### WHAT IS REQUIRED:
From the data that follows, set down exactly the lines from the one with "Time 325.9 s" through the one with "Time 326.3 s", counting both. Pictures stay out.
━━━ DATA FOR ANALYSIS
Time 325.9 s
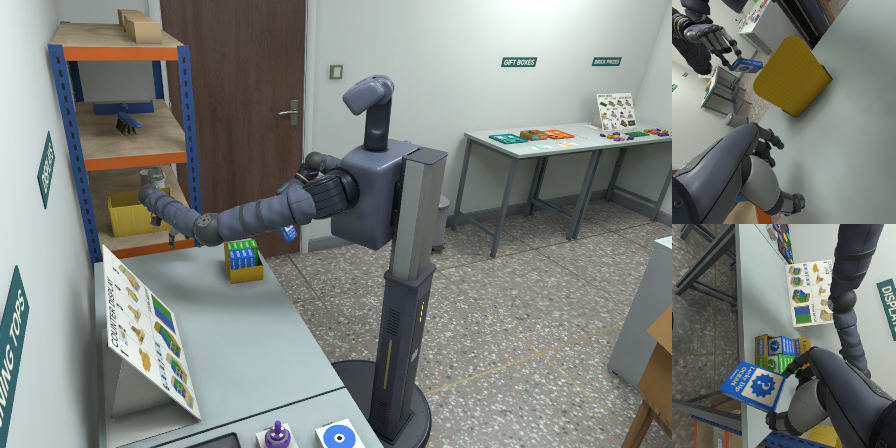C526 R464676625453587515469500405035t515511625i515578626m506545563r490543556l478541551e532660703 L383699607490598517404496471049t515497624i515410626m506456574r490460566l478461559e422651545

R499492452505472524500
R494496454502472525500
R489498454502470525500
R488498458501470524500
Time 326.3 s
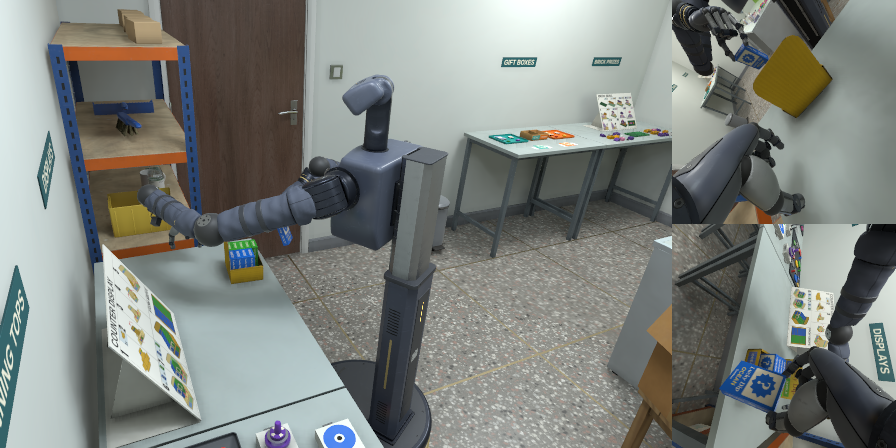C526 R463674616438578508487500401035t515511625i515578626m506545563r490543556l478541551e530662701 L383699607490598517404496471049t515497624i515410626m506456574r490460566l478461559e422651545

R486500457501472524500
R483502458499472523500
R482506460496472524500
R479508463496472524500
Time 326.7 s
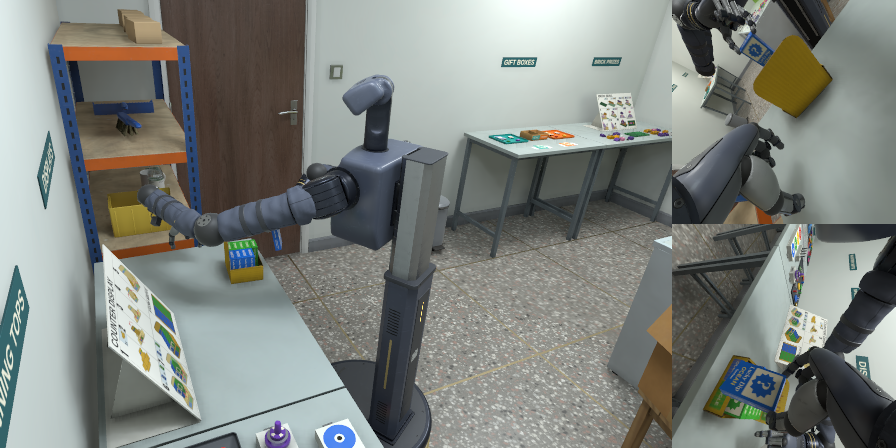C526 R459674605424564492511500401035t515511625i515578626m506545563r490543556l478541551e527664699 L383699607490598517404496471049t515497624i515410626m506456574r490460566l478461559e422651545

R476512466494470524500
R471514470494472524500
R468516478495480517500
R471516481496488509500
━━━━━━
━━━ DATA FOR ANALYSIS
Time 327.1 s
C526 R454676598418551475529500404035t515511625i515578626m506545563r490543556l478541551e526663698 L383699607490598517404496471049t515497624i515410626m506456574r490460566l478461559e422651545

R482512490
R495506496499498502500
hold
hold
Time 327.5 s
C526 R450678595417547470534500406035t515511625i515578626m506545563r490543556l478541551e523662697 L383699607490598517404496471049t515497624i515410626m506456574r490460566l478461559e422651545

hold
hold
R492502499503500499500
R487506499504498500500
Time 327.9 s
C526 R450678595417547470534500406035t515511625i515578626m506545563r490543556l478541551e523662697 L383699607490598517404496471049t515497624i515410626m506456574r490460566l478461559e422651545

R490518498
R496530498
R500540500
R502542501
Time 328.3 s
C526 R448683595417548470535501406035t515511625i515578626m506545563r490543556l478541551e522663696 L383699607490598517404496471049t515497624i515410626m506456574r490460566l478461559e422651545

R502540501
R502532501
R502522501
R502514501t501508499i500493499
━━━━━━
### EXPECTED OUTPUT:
Time 325.9 s
C526 R464676625453587515469500405035t515511625i515578626m506545563r490543556l478541551e532660703 L383699607490598517404496471049t515497624i515410626m506456574r490460566l478461559e422651545

R499492452505472524500
R494496454502472525500
R489498454502470525500
R488498458501470524500
Time 326.3 s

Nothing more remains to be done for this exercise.